From the overall comparison results after filtering, the accuracy of all types of reconstructed signals had been improved to some extent. The greater the H, the better the de-noising effect (Figure 5), while the smaller the DF, the better the corrective effect of the north-seeking results (Figure 6). With the increase of decomposed level, different types of observed signal have different optimal decomposed levels under the constraint of H = max or DF = min (Figure 5 and Figure 6). The time series of reconstructed signals (Figure 7) and their corresponding 3D time-frequency spectra (Figure 8) were drawn to analyze the changing rules of the four types of observed signal, respectively.
  • Steady signals were collected under ideal observation conditions. Since the observed signals were less affected by the external environment, DF was already relatively small before filtering (Figure 6). The distribution of wavelet coefficients on each frequency band is uniform, and the observed signal contains a significant amount of high frequency random noise (Figure 8a). By increasing the decomposed level from 0 to 6, most of the high-frequency wavelet coefficients had been removed gradually (Figure 8b,c), the reconstructed signal became smoother, and white noise was eliminated (Figure 7a), while the decomposed level had little effect on DF (from 1.5″ to 0.8″) (Figure 6). Consequently, the optimal decomposed level mainly depends on H. When the decomposed level = 6, H = max, and good results both on de-noising (Figure 7a) and corrective effect (Figure 6) were achieved.
  • Periodic signals were collected under the conditions where interference can be ignored. Like the pattern of steady signals, high-frequency noise accounts for most of the spectra, while the periodic low-frequency coefficient occupies most of the amplitude energy (Figure 8d). When the decomposed level = 8, most of the Gaussian noise was eliminated, but the time series of signals still retained periodic characteristics (yellow line in Figure 7b) since the low-frequency wavelet coefficients had a large residual in the spectra (Figure 8e). To remove the periodicity and make the signal smoother (red line in Figure 7b), the decomposed level needed to reach 12 (Figure 5 and Figure 6). Consequently, only very small wavelet coefficients (smaller than 2 × 10−7) were left in the spectrum (wavelet in Figure 8f) and DF changed from 2.6″ to 1.3″ (Figure 6). This periodic trend is the weak response to the environmental factors of the torque rectification algorithm of GAT, which belongs to regular systematic error [7]. It affects the signal dispersion (RMSE) but has less influence on the north-seeking result (mean value). Therefore, it is not necessary to completely eliminate the periodic trend in the signal.

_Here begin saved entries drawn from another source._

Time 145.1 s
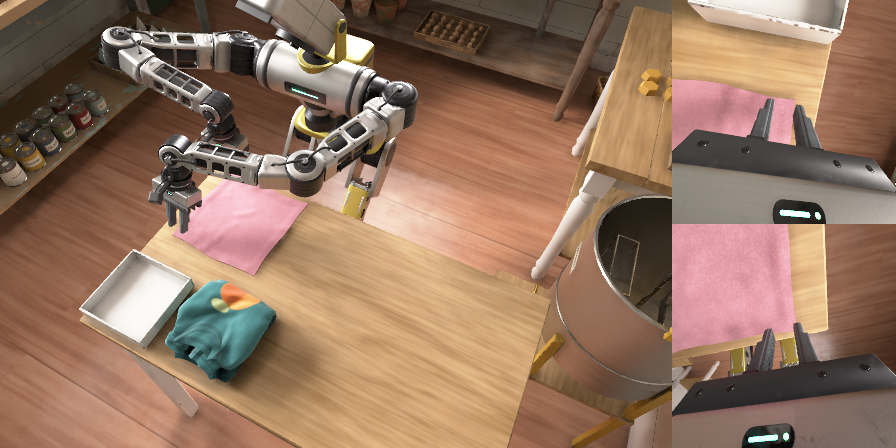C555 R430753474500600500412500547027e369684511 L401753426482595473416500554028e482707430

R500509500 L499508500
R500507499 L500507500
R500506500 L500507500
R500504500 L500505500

  • Jitter signals were collected under wind-vibration conditions. Although the high-frequency wavelet coefficients occupied a wide frequency band range, low-frequency wavelet coefficients occupied a larger proportion of energy (Figure 8g), which led to the observed signal containing the jitter trends (Figure 7c). Most high-frequency random noise was removed at the decomposed level = 6. However, residual low-frequency wavelet coefficients remained (Figure 8h), indicating the noise affected by the jitter trend had not been eliminated (yellow line in Figure 7c) and that further decomposing and thresholding needed to be carried out. The comparison of the spectrum at level = 6 (Figure 8h) and level = 9 (Figure 8i) shows that residual wavelet coefficients decreased from 1 × 10-−3 to 2 × 10−7, H changed from 0.8 to 2.3 (Figure 5), DF changed from 2.4″ to 1.1″ (Figure 6), the reconstructed signal became smooth, and the abnormal signals affected by environmental factors were repaired (red line in Figure 7c). Continuing to increase the decomposed level, H gradually converged to a certain value and did not obviously change anymore (Figure 5). However, a negative effect on DF occurred when the decomposed level exceeded 10 (Figure 6), which indicates that an excessive decomposed level increases the risk of reconstructed signal distortion.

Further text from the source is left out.